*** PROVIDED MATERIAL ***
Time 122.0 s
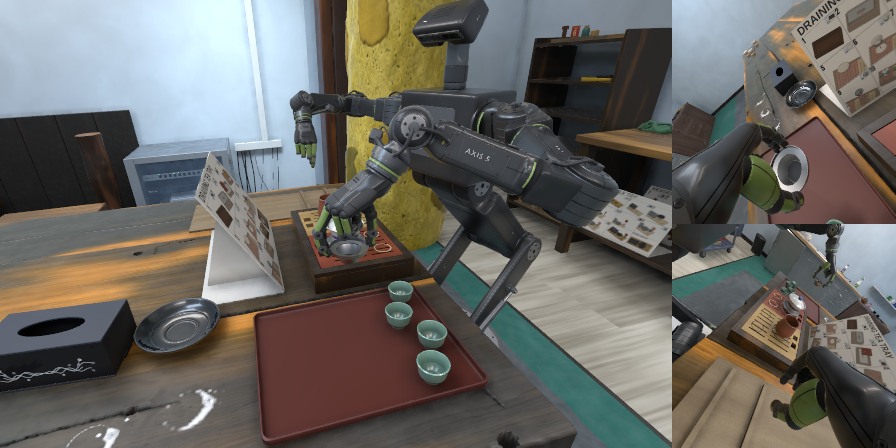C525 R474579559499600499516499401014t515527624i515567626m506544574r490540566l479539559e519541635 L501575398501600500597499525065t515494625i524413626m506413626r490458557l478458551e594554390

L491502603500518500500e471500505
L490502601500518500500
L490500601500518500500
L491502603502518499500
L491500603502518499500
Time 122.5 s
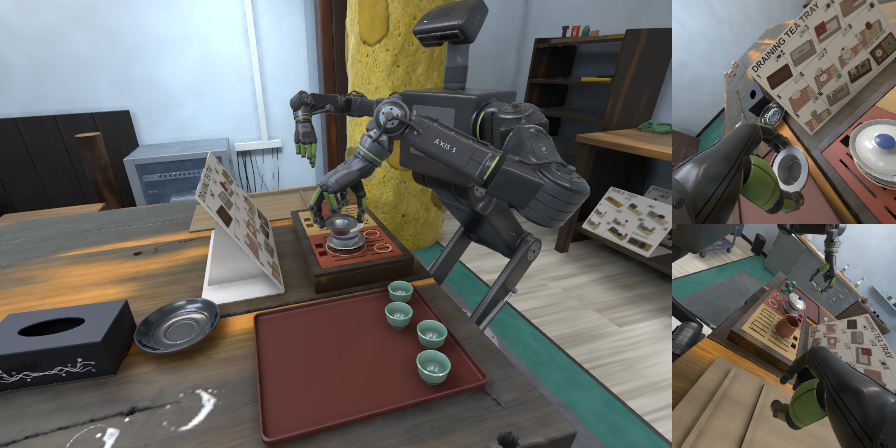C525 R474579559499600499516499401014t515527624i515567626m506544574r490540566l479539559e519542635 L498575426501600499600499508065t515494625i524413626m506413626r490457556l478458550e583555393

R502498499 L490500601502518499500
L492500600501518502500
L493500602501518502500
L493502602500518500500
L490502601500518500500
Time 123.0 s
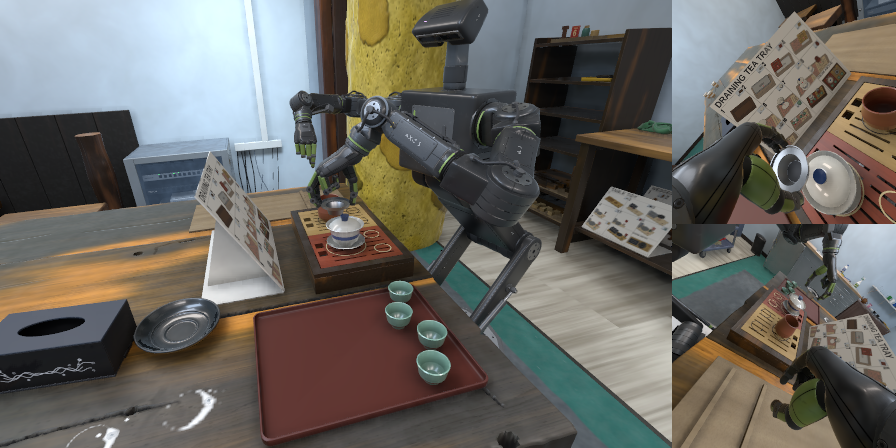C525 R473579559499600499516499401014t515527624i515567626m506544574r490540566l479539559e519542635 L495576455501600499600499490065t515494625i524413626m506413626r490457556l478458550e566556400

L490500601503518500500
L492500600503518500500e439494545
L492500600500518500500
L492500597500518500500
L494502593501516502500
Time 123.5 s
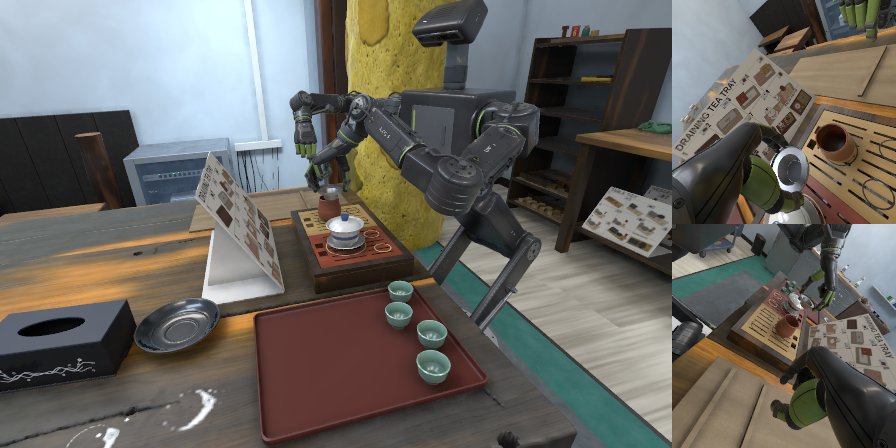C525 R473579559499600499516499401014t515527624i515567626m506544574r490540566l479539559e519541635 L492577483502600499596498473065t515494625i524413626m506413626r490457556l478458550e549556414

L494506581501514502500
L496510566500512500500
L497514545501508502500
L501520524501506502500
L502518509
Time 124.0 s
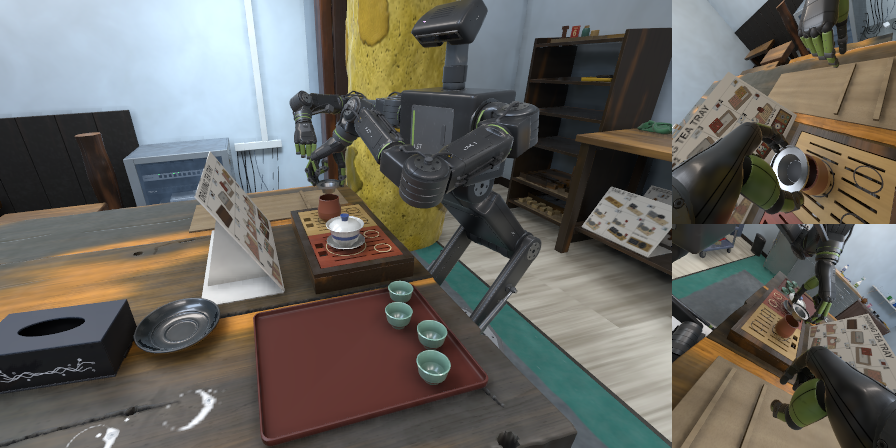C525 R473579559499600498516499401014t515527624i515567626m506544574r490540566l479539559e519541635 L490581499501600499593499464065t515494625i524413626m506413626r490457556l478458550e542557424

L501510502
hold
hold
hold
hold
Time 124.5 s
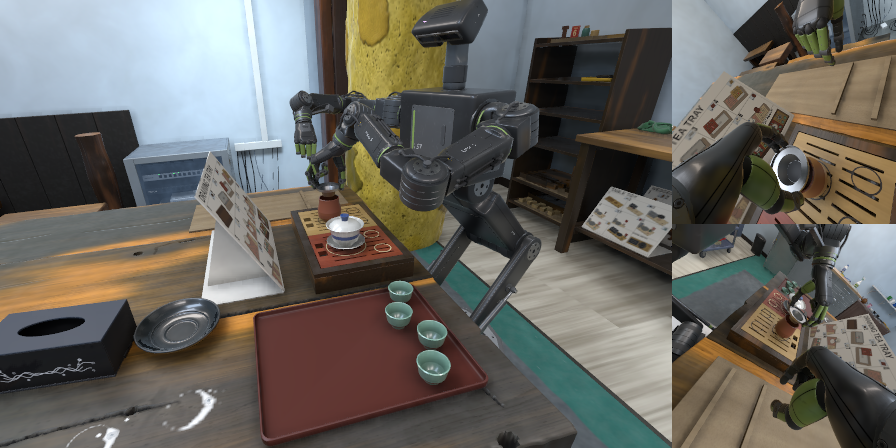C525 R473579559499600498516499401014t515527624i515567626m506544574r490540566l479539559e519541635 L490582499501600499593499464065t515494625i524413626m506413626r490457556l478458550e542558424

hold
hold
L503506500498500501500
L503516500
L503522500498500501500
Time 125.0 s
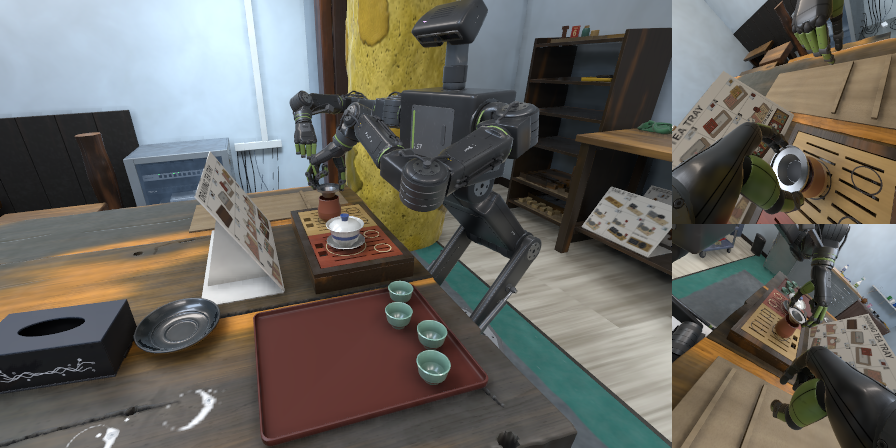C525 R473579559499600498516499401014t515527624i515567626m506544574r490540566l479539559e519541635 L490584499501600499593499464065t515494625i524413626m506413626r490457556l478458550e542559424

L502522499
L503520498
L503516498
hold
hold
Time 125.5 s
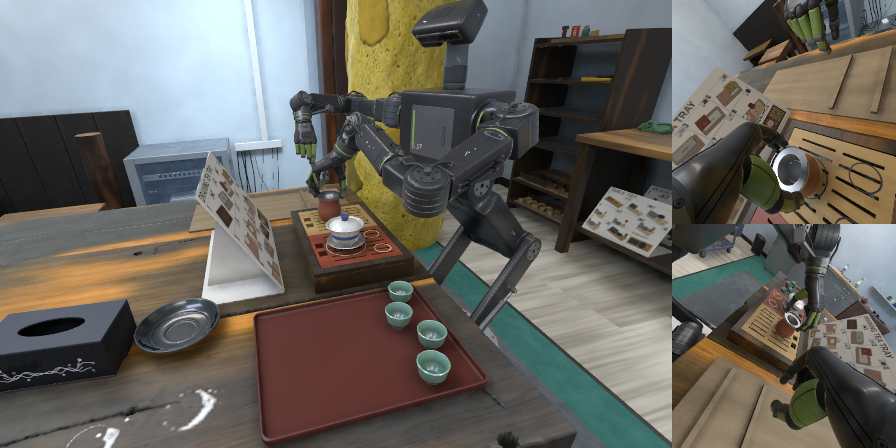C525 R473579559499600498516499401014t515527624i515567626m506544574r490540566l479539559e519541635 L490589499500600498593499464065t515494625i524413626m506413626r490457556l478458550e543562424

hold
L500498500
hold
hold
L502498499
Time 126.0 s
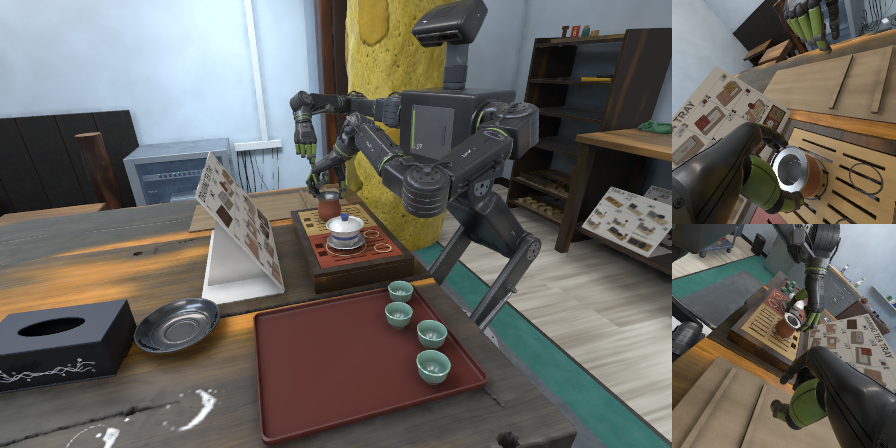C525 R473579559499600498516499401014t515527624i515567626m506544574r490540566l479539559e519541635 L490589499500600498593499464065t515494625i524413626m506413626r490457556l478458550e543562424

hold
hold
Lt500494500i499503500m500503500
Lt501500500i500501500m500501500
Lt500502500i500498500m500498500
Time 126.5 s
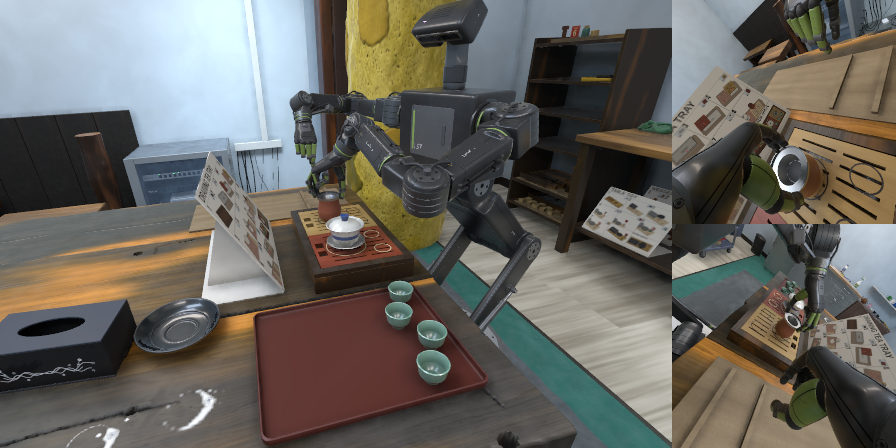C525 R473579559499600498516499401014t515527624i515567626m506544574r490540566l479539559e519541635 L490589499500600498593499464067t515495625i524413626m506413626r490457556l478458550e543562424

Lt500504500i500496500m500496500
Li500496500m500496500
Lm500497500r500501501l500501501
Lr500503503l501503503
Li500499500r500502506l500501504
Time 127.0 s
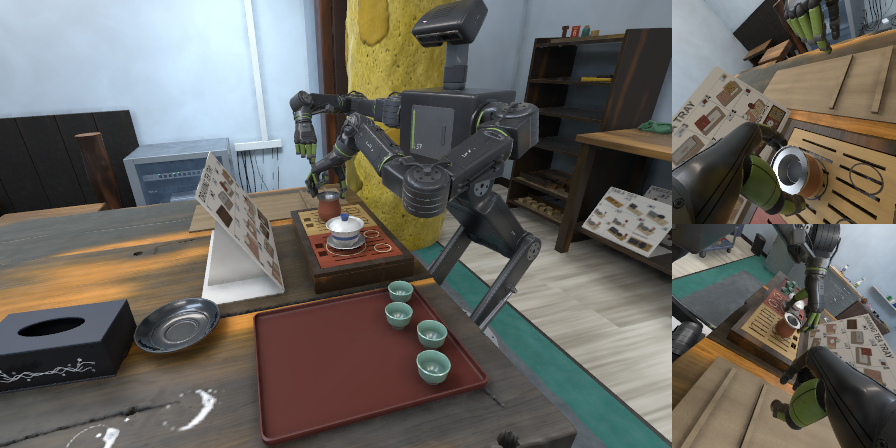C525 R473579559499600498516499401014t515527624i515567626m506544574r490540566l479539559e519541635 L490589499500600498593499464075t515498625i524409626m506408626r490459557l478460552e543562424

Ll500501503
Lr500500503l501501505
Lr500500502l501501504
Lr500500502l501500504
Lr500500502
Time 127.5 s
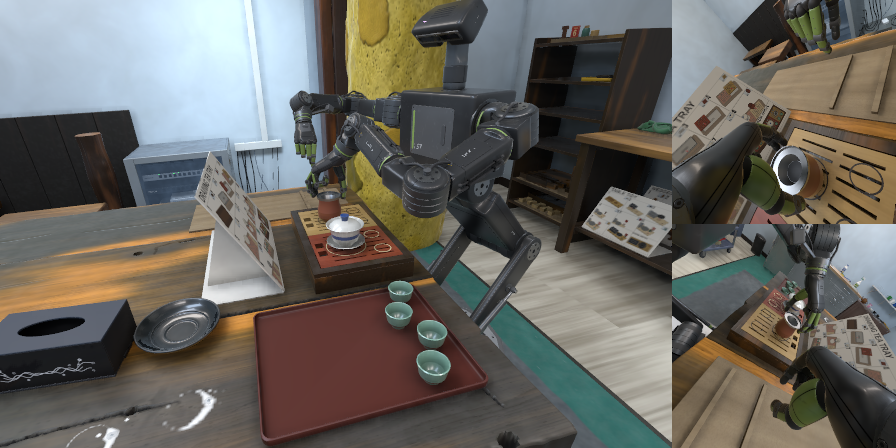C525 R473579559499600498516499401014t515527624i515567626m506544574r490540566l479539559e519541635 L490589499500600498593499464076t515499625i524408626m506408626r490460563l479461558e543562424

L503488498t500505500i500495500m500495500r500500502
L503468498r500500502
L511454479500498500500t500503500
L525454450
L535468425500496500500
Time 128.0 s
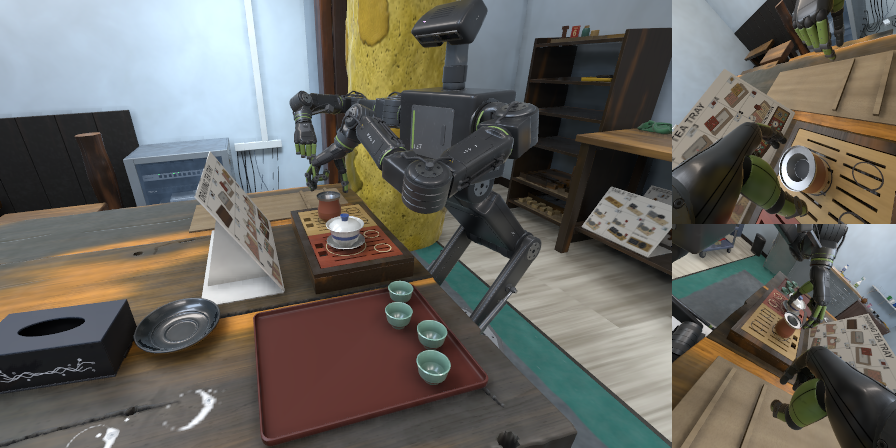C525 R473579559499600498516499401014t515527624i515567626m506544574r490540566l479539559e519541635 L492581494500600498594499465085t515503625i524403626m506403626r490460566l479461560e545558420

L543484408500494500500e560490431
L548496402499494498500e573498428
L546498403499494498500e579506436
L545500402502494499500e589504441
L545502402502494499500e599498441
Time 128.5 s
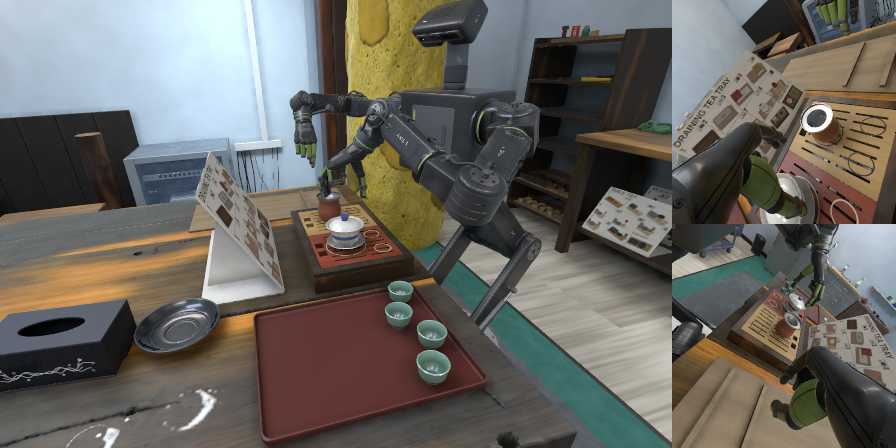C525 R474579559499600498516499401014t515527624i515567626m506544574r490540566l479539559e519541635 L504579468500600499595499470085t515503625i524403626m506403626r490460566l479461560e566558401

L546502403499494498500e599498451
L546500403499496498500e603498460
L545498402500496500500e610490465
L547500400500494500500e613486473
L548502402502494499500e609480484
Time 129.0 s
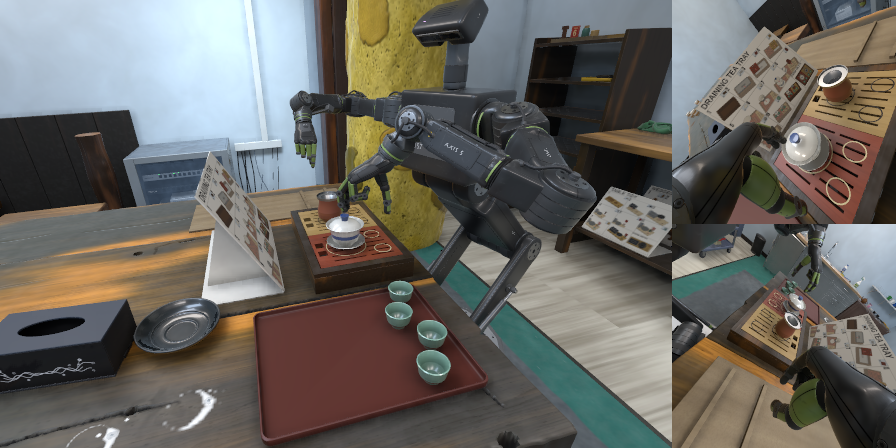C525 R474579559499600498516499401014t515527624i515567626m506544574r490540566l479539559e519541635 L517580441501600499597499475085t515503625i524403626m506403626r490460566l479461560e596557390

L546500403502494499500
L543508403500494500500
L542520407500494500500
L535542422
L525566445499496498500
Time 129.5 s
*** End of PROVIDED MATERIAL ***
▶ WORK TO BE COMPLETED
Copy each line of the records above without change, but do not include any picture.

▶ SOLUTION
Time 122.0 s
C525 R474579559499600499516499401014t515527624i515567626m506544574r490540566l479539559e519541635 L501575398501600500597499525065t515494625i524413626m506413626r490458557l478458551e594554390

L491502603500518500500e471500505
L490502601500518500500
L490500601500518500500
L491502603502518499500
L491500603502518499500
Time 122.5 s
C525 R474579559499600499516499401014t515527624i515567626m506544574r490540566l479539559e519542635 L498575426501600499600499508065t515494625i524413626m506413626r490457556l478458550e583555393

R502498499 L490500601502518499500
L492500600501518502500
L493500602501518502500
L493502602500518500500
L490502601500518500500
Time 123.0 s
C525 R473579559499600499516499401014t515527624i515567626m506544574r490540566l479539559e519542635 L495576455501600499600499490065t515494625i524413626m506413626r490457556l478458550e566556400

L490500601503518500500
L492500600503518500500e439494545
L492500600500518500500
L492500597500518500500
L494502593501516502500
Time 123.5 s
C525 R473579559499600499516499401014t515527624i515567626m506544574r490540566l479539559e519541635 L492577483502600499596498473065t515494625i524413626m506413626r490457556l478458550e549556414

L494506581501514502500
L496510566500512500500
L497514545501508502500
L501520524501506502500
L502518509
Time 124.0 s
C525 R473579559499600498516499401014t515527624i515567626m506544574r490540566l479539559e519541635 L490581499501600499593499464065t515494625i524413626m506413626r490457556l478458550e542557424

L501510502
hold
hold
hold
hold
Time 124.5 s
C525 R473579559499600498516499401014t515527624i515567626m506544574r490540566l479539559e519541635 L490582499501600499593499464065t515494625i524413626m506413626r490457556l478458550e542558424

hold
hold
L503506500498500501500
L503516500
L503522500498500501500
Time 125.0 s
C525 R473579559499600498516499401014t515527624i515567626m506544574r490540566l479539559e519541635 L490584499501600499593499464065t515494625i524413626m506413626r490457556l478458550e542559424

L502522499
L503520498
L503516498
hold
hold
Time 125.5 s
C525 R473579559499600498516499401014t515527624i515567626m506544574r490540566l479539559e519541635 L490589499500600498593499464065t515494625i524413626m506413626r490457556l478458550e543562424

hold
L500498500
hold
hold
L502498499
Time 126.0 s
C525 R473579559499600498516499401014t515527624i515567626m506544574r490540566l479539559e519541635 L490589499500600498593499464065t515494625i524413626m506413626r490457556l478458550e543562424

hold
hold
Lt500494500i499503500m500503500
Lt501500500i500501500m500501500
Lt500502500i500498500m500498500
Time 126.5 s
C525 R473579559499600498516499401014t515527624i515567626m506544574r490540566l479539559e519541635 L490589499500600498593499464067t515495625i524413626m506413626r490457556l478458550e543562424

Lt500504500i500496500m500496500
Li500496500m500496500
Lm500497500r500501501l500501501
Lr500503503l501503503
Li500499500r500502506l500501504
Time 127.0 s
C525 R473579559499600498516499401014t515527624i515567626m506544574r490540566l479539559e519541635 L490589499500600498593499464075t515498625i524409626m506408626r490459557l478460552e543562424

Ll500501503
Lr500500503l501501505
Lr500500502l501501504
Lr500500502l501500504
Lr500500502
Time 127.5 s
C525 R473579559499600498516499401014t515527624i515567626m506544574r490540566l479539559e519541635 L490589499500600498593499464076t515499625i524408626m506408626r490460563l479461558e543562424

L503488498t500505500i500495500m500495500r500500502
L503468498r500500502
L511454479500498500500t500503500
L525454450
L535468425500496500500
Time 128.0 s
C525 R473579559499600498516499401014t515527624i515567626m506544574r490540566l479539559e519541635 L492581494500600498594499465085t515503625i524403626m506403626r490460566l479461560e545558420

L543484408500494500500e560490431
L548496402499494498500e573498428
L546498403499494498500e579506436
L545500402502494499500e589504441
L545502402502494499500e599498441
Time 128.5 s
C525 R474579559499600498516499401014t515527624i515567626m506544574r490540566l479539559e519541635 L504579468500600499595499470085t515503625i524403626m506403626r490460566l479461560e566558401

L546502403499494498500e599498451
L546500403499496498500e603498460
L545498402500496500500e610490465
L547500400500494500500e613486473
L548502402502494499500e609480484
Time 129.0 s
C525 R474579559499600498516499401014t515527624i515567626m506544574r490540566l479539559e519541635 L517580441501600499597499475085t515503625i524403626m506403626r490460566l479461560e596557390

L546500403502494499500
L543508403500494500500
L542520407500494500500
L535542422
L525566445499496498500
Time 129.5 s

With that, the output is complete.